Les distributeurs redoutent qu’une nouvelle salve de hausses de taxes en 2025 ne vienne cette fois-ci étouffer la demande et provoquer un effet d’érosion des volumes vendus.
«Il existe un seuil de tolérance fiscal au-delà duquel les consommateurs vont se détourner des produits devenus trop chers, notamment sur les gammes d’entrée», analyse un importateur de vins.
Au-delà des considérations économiques, c’est aussi la pérennité du marché légal qui est en jeu selon les professionnels.
«Si les prix deviennent trop prohibitifs, on favorisera inexorablement la contrebande et les circuits parallèles avec tous les risques sanitaires associés», alerte un patron de la filière brassicole.
Les récents cas d’intoxication suivi de mort d’homme au Maroc illustrent la complexité du sujet.
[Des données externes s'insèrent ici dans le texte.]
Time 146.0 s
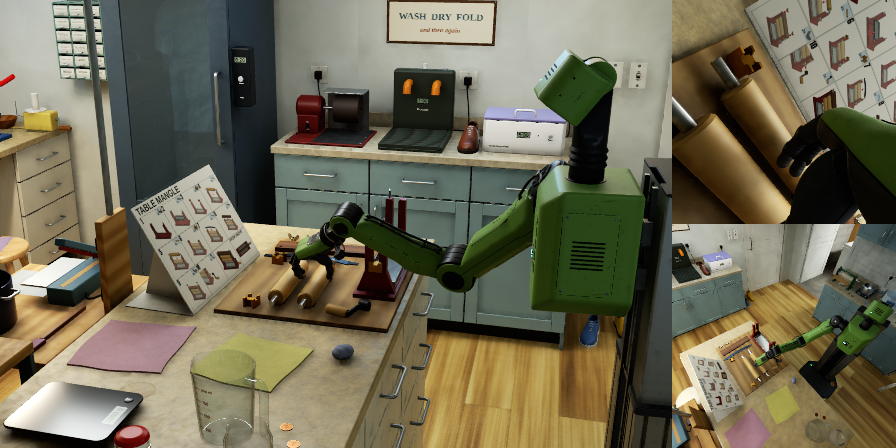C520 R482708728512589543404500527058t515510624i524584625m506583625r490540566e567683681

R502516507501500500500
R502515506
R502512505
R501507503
Une mise en garde que le gouvernement devra prendre en compte afin de trouver le bon équilibre entre appétit fiscal et pérennité d’un secteur en plein essor.
Quand la politique fiscale se heurte aux bouleversements sociétaux
Au-delà du secteur des boissons alcoolisées, cette hausse spectaculaire des recettes fiscales illustre la complexité à anticiper les effets combinés des différents leviers économiques, fiscaux et sociologiques. Une leçon pour tous les acteurs économiques : une analyse fine et dynamique des comportements de consommation est désormais indispensable pour appréhender les évolutions des marchés.
«La décision du gouvernement d’augmenter la fiscalité a certes été payante à court terme. Mais si elle n’est pas couplée à une étude approfondie des changements sociétaux en cours, elle pourrait se révéler dommageable pour l’équilibre du secteur à moyen terme», conclut l’expert en fiscalité.